The debate surrounding Bill C-69 took place while Canada’s single largest economic sector experienced dramatic international competitive pressures aggravated by Canada’s demonstrated inability to build approved energy projects. While the United States has increasingly captured our domestic markets, it can purchase Canadian oil and gas at huge discounts. Not surprisingly, Canadian energy investment has collapsed, as demonstrated by findings from the C.D. Howe Institute whereby planned Canadian energy sector investment had dropped by $100 billion between 2017 and 2018.

Additionally, far from increasing regulatory certainty for industry, Bill C-69 does not “modernize” the NEB, it will completely dismantle it. The Canadian energy regulatory system will now be saddled with unintended consequences that the Canada West Foundation described as “disastrous — and irreversible” because the judicial certainty of past court rulings will be lost while opportunities for entirely new future legal challenges will emerge requiring new interpretations by the courts.

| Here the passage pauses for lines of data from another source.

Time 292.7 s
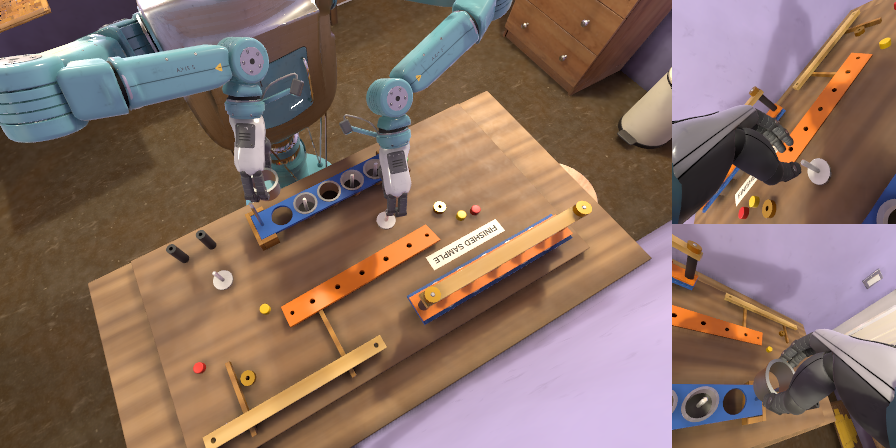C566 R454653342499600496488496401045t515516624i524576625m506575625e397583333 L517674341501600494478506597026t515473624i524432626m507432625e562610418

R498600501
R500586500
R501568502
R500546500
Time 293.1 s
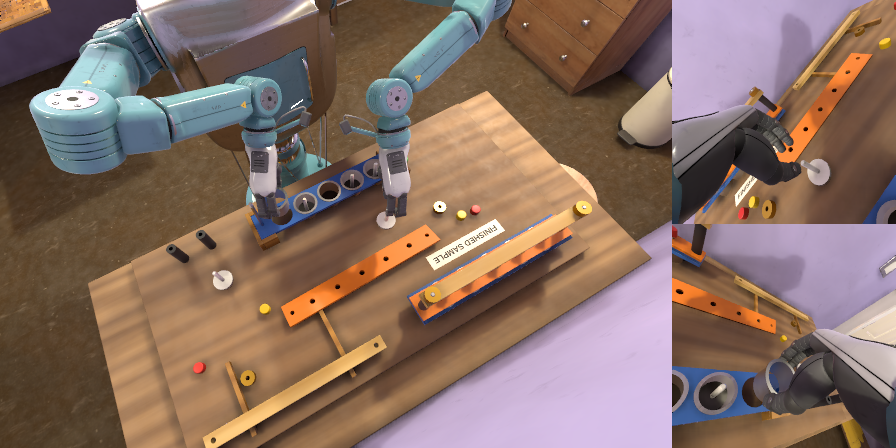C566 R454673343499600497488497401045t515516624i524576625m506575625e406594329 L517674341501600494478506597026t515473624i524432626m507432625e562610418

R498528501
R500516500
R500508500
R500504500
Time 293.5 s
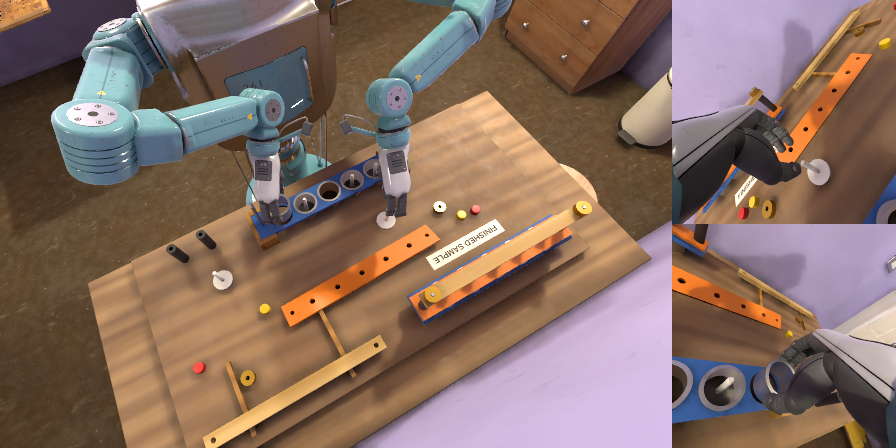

The current legislation flies in the face of public trust. Replacing an independent expert, quasi-judicial decision-making body like the National Energy Board with an agency that is essentially an arm of government will degrade regulatory processes and render them increasingly politicized. While some may have been pleased with this government’s unilateral cancellation of Northern Gateway, the decision sent shock waves through the domestic and international investment communities. It demonstrated that Canada could not be trusted to adhere to its own regulatory decisions from one government to the next. Then, when faced with a similar court decision on Trans Mountain, Canada made a different decision and was forced to nationalize the pipeline after the proponent abandoned the project in the face of political and regulatory uncertainties.

Fortunately, the treaty rights of Indigenous people are protected by Section 35 of the Canadian Constitution. However, as demonstrated by two court decisions, resource development applications have been plagued by failures of the federal government’s own consultation process. Now the federal government has chosen to deliberately ignore the economic aspirations and interests of certain Indigenous Peoples. In addition to Bill C-69, with Bill C-48 (the northwest coast tanker ban) another Indigenous economic opportunity, the First Nations Eagle Spirit Energy Corridor, has been foreclosed. Indigenous leader and president Calvin Helin described the passage of the legislation as one in which “common sense did not prevail.”

Earlier, in 2016, the Trudeau government announced a major decision, in concert with the outgoing Obama administration, to jointly “launch actions ensuring a strong, sustainable and viable Arctic economy and ecosystem, with low-impact shipping, science-based management of marine resources, and free from the future risks of offshore oil and gas activity.” While some environmental organizations praised the announcement, less laudatory was Northwest Territories Premier Bob McLeod. Aghast at the lack of governmental consultation that preceded the announcement, he voiced concerns about a unilateral federal decision that summarily negated important benefits of the NWT’s 2014 Devolution Agreement that assured co-management and resource sharing in the Beaufort Sea offshore.

This appalling record demonstrates why Indigenous peoples have little reason to trust this government, reasons compounded by even greater regulatory uncertainty introduced for proponents into a complex and sensitive consultative process.

It is a supreme irony that the principle benefit resulting from the federal government’s acquisition of the Trans Mountain pipeline expansion may be that cabinet will now be forced to experience first-hand the regulatory, public, legal and procedural tripwires that have effectively foreclosed so much of Canadian energy export development.

Colleen Collins is vice-president of the Canada West Foundation, Calgary. Ron Wallace is a retired permanent member of the National Energy Board and an executive fellow of the Canadian Global Affairs Institute, Calgary.